Given the use case I presented above, in my humble opinion :wink: the current approach:

  • follows the existing design and coding patterns of the Rules DSL (see forEach, filter, sortBy, etc)
  • is more in keeping with the current approach to separation of concerns (i.e. Items and external stuff is in Bindings, internal stuff and external stuff called directly from a rule is an Action)
  • supports the ability to write more dynamic rules code (see my example above) because the timer can inherit context so multiple instances of the same Timer can be executing at the same time with different contexts.

Whereas the proposed approach

  • Makes Timers a special case when it comes to how the Rules DSL normally handles this sort of thing.
  • Breaks several Timer use cases
  • Causes certain things which are simple to become very complicated because of the lack of inherited context (e.g. dealing with multiple copies of the timer at the same time with different contexts)
  • Largely addresses concerns with coding style for which there are alternative approaches that do not require changes to core functionality

I don’t see these as being equivalent. The Astro binding does a whole lot of calculations and such for you and (for all I know) reaches out to the internet for some information (I’ve not looked at the code) but ultimately it has a very limited and Item friendly set of interactions (set a DateTime Item, toggle a switch at a certain time). Timers on the other hand have a number of interactions (create, cancel, reschedule, query status) that are not Item friendly. There is not an interaction with a Timer that can be further abstracted without eliminating capability. So moving Timers to a Binding would either have to reproduce all the same interactions with Timers that exist today (i.e. just migrating the complexity to somewhere else) or eliminate functionality.

I’m sorry I didn’t make that clear. I know my way around coding. Lambda functions are not limited to Xtend, I am using a few in my setup and I saw your “Design Patterns” thread. A powerful scripting language sure gives you the possibilities to do everything. Still, with simple intentions in mind, every developer is thankful to have existing higher level core elements or libs to solve a problem for you. I don’t have to tell you that, OpenHAB’s pure existence is based on that idea.

You got the paragraph about the “Timer Item” wrong (I thought you were talking about a TimerType item data type) but that doesn’t really make a difference now. I wanted to discuss an alternative additional way to use Timers in a maybe less powerful but more user friendly way. Some may see it as a privilege to be able to handle OpenHAB but please take into consideration that not everyone is able to understand or does have the time to debug a complex algorithm. I built what I was talking about in the thread on Saturday and it’s doing its job just fine. However with all testing, fine tuning, makeup and debugging, it came up to around 2h of work. That’s too much for a rather simple task like that. The other day I saw a thread in a German forum from a firefighter with basic computer skills. He was asking if OH is something he should look into and one of the first responses was something along the line “yes it’s great but needs a lot of time and trial&error”. I don’t think that’s the vision here and Kai Kreuzer said something regarding this in one of his last talks.

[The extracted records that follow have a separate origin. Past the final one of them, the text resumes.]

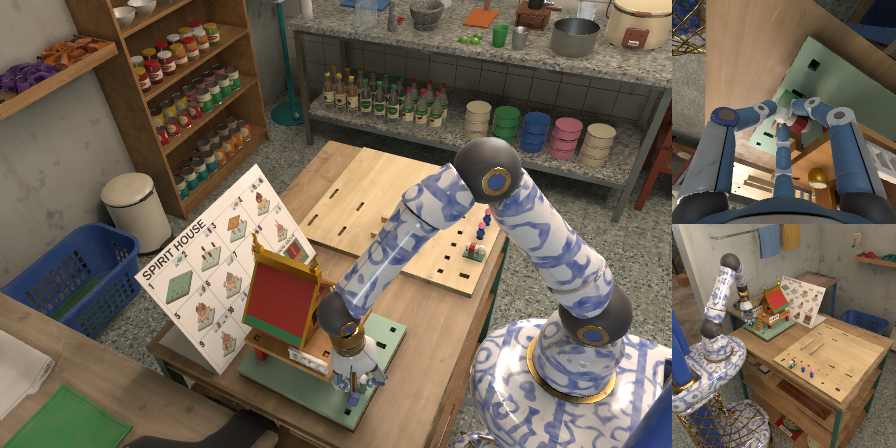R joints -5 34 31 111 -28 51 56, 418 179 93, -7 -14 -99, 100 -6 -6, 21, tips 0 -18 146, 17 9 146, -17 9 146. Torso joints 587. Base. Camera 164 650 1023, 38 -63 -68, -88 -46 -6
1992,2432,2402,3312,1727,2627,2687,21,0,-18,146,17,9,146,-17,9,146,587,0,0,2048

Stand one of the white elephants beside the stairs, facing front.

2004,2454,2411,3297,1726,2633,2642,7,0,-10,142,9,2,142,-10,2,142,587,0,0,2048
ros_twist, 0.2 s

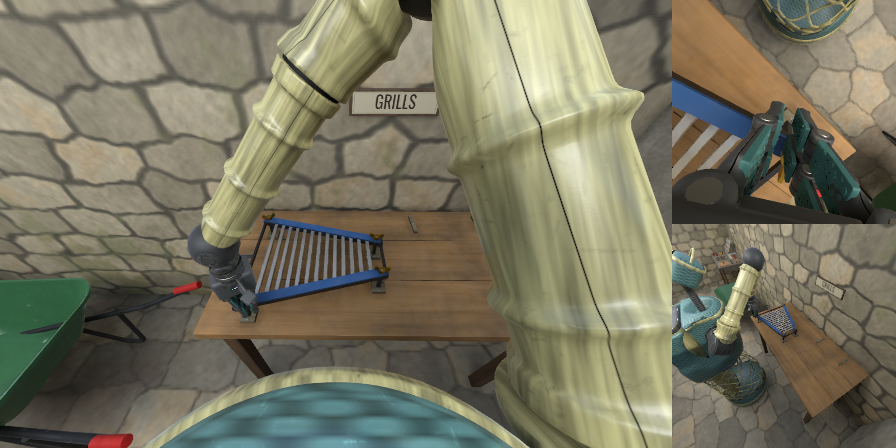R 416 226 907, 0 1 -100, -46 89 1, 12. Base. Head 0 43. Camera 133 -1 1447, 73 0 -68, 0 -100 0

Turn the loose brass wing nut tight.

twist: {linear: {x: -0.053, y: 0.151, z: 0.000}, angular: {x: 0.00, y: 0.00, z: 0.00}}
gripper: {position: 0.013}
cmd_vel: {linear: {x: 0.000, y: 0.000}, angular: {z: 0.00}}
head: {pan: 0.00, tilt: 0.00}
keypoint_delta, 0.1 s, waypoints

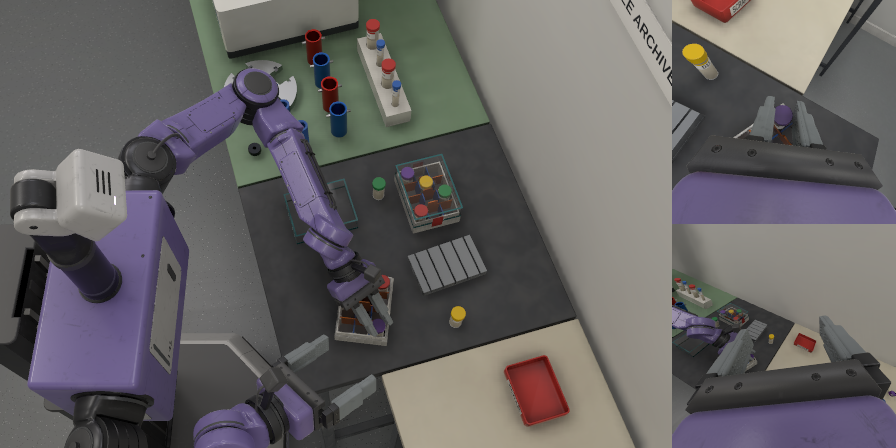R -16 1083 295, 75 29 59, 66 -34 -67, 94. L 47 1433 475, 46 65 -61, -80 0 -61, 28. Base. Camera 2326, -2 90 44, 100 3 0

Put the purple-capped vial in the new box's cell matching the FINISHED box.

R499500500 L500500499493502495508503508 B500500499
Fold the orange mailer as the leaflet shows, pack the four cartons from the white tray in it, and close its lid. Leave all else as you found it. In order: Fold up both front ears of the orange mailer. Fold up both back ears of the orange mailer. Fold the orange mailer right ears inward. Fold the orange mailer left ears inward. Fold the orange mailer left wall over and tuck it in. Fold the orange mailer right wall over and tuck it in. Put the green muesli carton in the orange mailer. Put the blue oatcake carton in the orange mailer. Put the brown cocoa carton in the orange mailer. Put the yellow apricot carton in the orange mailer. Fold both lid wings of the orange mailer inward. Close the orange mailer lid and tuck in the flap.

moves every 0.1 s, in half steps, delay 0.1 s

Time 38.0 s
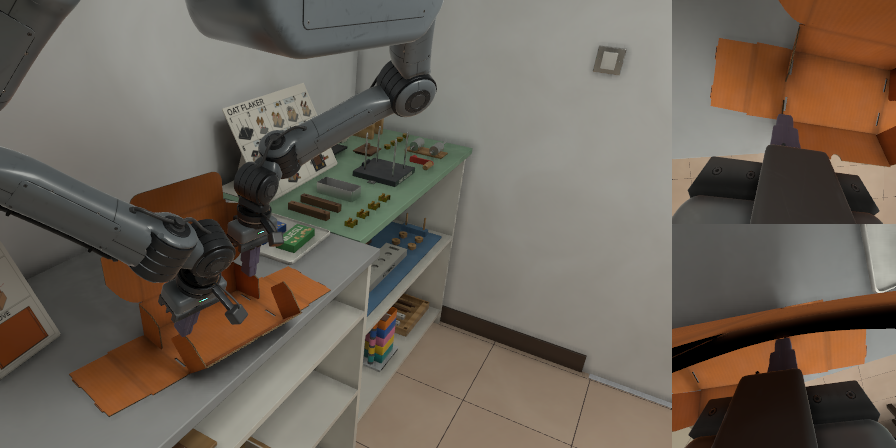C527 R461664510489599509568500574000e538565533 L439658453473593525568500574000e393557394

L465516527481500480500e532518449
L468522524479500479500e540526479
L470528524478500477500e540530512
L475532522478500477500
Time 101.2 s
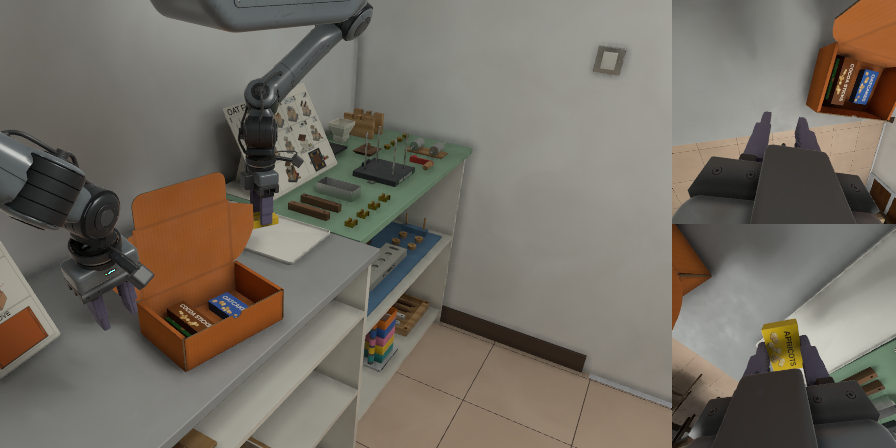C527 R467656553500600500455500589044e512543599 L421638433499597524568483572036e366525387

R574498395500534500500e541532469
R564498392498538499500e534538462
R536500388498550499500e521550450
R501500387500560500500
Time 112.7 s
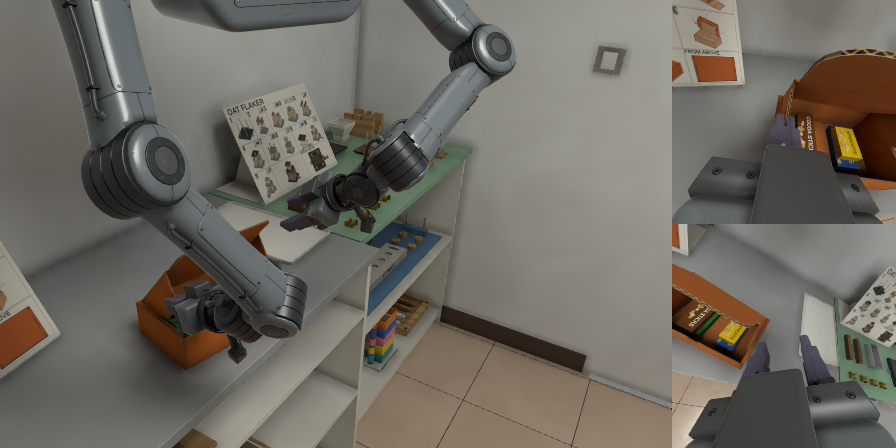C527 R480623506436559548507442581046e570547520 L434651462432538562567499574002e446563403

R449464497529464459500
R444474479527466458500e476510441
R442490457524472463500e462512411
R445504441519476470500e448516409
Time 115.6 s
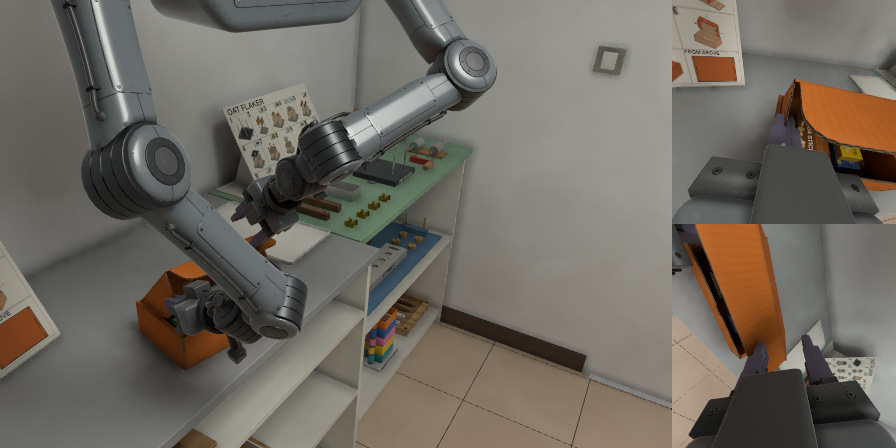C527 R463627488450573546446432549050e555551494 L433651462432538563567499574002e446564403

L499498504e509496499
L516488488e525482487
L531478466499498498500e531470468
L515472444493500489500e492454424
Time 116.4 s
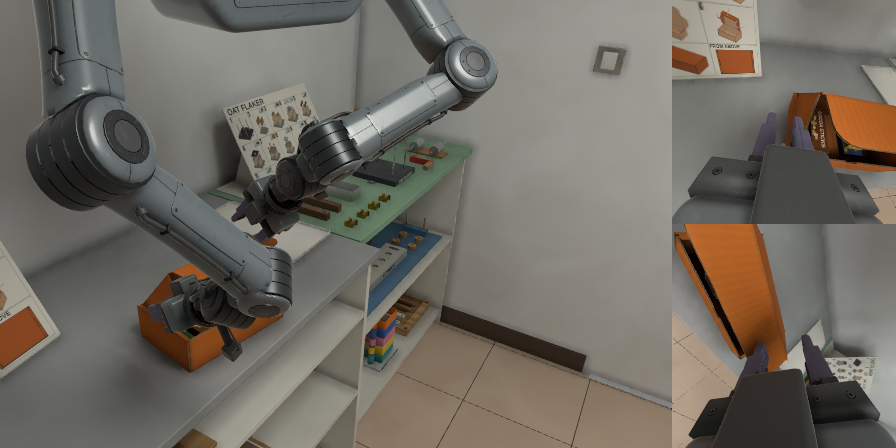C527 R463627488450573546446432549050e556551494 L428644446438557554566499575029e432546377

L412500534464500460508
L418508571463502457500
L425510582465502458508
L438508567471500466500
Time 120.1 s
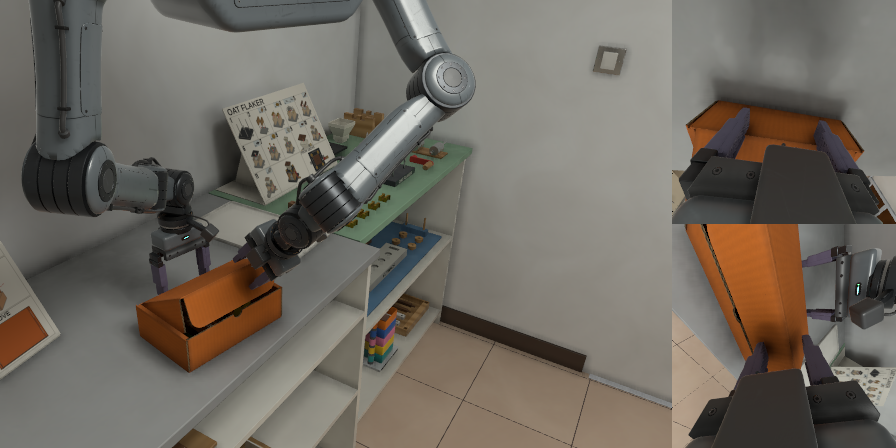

It’s clear that you are not a big fan of the concept and that’s fine, I totally respect and understand that. Your arguments against an implementation as binding make sense. I still think my argument “A Timer should be referenced by OH Items rather than script-side variables/objects” is legit. Maybe the whole problem can be tackled much nicer with OH2 reusable code which I did not look into yet.

I think we can end this discussion here as you made your point. Thanks for your input.